If you think that masks are a good idea – and the preponderance of evidence suggests they are, although what some people are using as masks may not be especially prophylactic – then of course you think they should be mandated on airplanes by the federal government, right?
I mean, the only people who would argue against a federal mask mandate are people who think wearing masks impinges on their freedom. A mask requirement does impinge on freedom, but not nearly as much as a public health lock down. So it’s a minor inconvenience, compared to the alternative.
Flight attendants union boss Sara Nelson, head of AFA-CWA, is calling for a federal airline mask mandate. However even though airline mask requirements may be a good idea, a federal mask mandate is not. Here are 5 reasons why:
- Unnecessary. A mask mandate isn’t necessary, every airline requires masks already – a federal mandate would just tell airlines they have to do what they’re already doing.

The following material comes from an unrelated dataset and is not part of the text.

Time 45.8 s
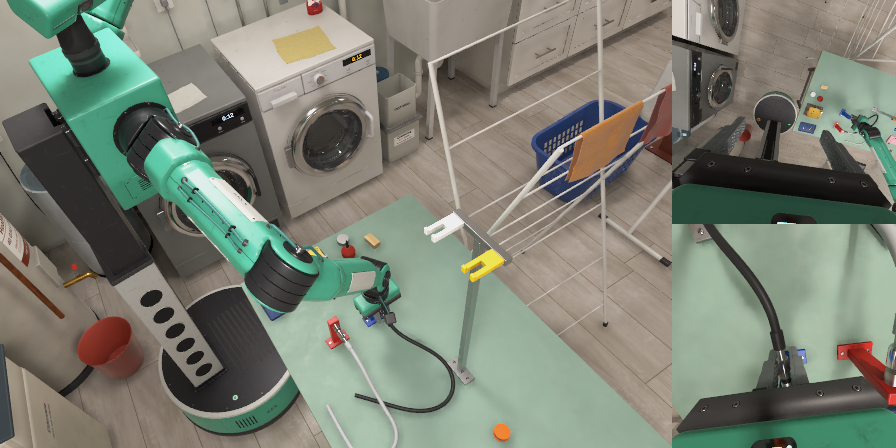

- Fails to meet variety of needs as well as current airline rules. A federal mandate would mean everyone has the same policy, but right now if your 2 year old won’t keep a mask on or if you need a medical exemption you have Delta as an option – different policies at different airlines can be good.
- Will be weaker than what we have now. A federal mandate would involve lobbying from interest groups and likely water down the mask mandate. Would the strongest mandates even survive? If you think that there shouldn’t be medical exemptions to masks, you shouldn’t favor a federal mandate – be happy that American, United, and Southwest all have this policy already.
- Won’t go away when the time comes. Removing rules is a slow process. Bureaucrats are inherently conservative. Public health officials would argue that wearing masks is always better, and not just for the coronavirus pandemic. If we entrench airline mask rules in law they’re likely to persist longer than necessary.
- Makes air travel even worse. Turning airline customer problems over to law enforcement is a bad idea. It took airlines a little while to figure out how to handle enforcement but after a bumpy start they’re mostly getting it right. Meanwhile creating more of an us vs. them mentality with crew, turning passengers over to law enforcement, is a road we’ve gone down before and rejected.
This idea is being pushed by the same Sara Nelson who wanted a ban on all discretionary air travel in April – which would have hurt airlines, and therefore her own union membership, even more. By the way flight attendants have had a lower rate of virus infection than the public at large despite exposure to more people and more travel. And this is the same Sara Nelson who says the flight attendant call button is for “emergency use” and it’s “not intended to be for ordering drinks.”
She’s an important political player but on this she’s completely wrong, and seems to be intentionally making the issue political, highlighting a lack of mask mandate as a failing of the current President when his challenger has publicly called for a national mask mandate.